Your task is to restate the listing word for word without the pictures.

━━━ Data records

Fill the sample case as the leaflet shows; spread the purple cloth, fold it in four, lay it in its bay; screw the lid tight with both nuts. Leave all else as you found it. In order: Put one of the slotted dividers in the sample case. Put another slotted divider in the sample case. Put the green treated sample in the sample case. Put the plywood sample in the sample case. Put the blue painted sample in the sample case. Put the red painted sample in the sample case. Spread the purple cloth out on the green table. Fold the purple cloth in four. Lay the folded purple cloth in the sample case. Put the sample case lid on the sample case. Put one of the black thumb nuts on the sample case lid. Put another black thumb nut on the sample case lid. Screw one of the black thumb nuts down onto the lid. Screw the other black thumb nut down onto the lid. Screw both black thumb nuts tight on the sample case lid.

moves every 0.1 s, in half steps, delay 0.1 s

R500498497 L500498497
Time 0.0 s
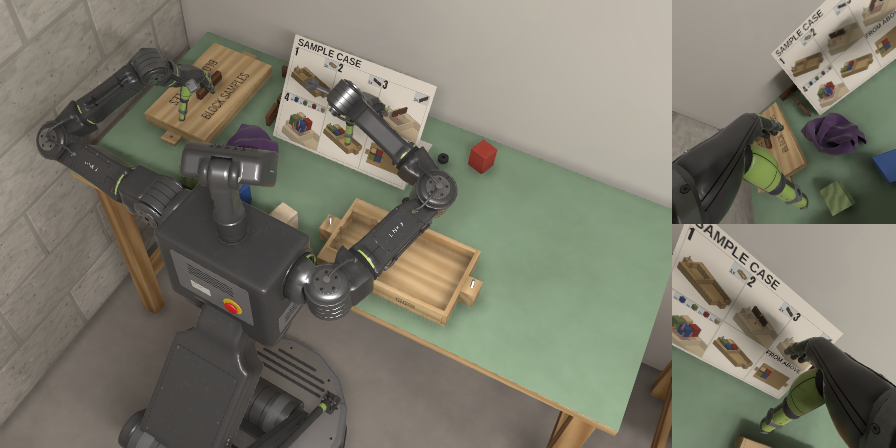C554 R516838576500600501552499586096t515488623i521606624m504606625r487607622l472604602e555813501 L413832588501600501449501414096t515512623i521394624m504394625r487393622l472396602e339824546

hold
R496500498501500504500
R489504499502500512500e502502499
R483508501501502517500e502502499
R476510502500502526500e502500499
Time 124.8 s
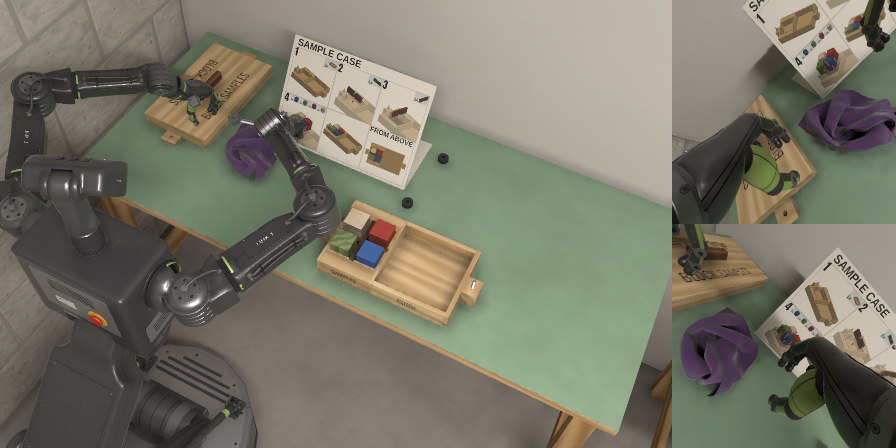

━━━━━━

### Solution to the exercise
Fill the sample case as the leaflet shows; spread the purple cloth, fold it in four, lay it in its bay; screw the lid tight with both nuts. Leave all else as you found it. In order: Put one of the slotted dividers in the sample case. Put another slotted divider in the sample case. Put the green treated sample in the sample case. Put the plywood sample in the sample case. Put the blue painted sample in the sample case. Put the red painted sample in the sample case. Spread the purple cloth out on the green table. Fold the purple cloth in four. Lay the folded purple cloth in the sample case. Put the sample case lid on the sample case. Put one of the black thumb nuts on the sample case lid. Put another black thumb nut on the sample case lid. Screw one of the black thumb nuts down onto the lid. Screw the other black thumb nut down onto the lid. Screw both black thumb nuts tight on the sample case lid.

moves every 0.1 s, in half steps, delay 0.1 s

R500498497 L500498497
Time 0.0 s
C554 R516838576500600501552499586096t515488623i521606624m504606625r487607622l472604602e555813501 L413832588501600501449501414096t515512623i521394624m504394625r487393622l472396602e339824546

hold
R496500498501500504500
R489504499502500512500e502502499
R483508501501502517500e502502499
R476510502500502526500e502500499
Time 124.8 s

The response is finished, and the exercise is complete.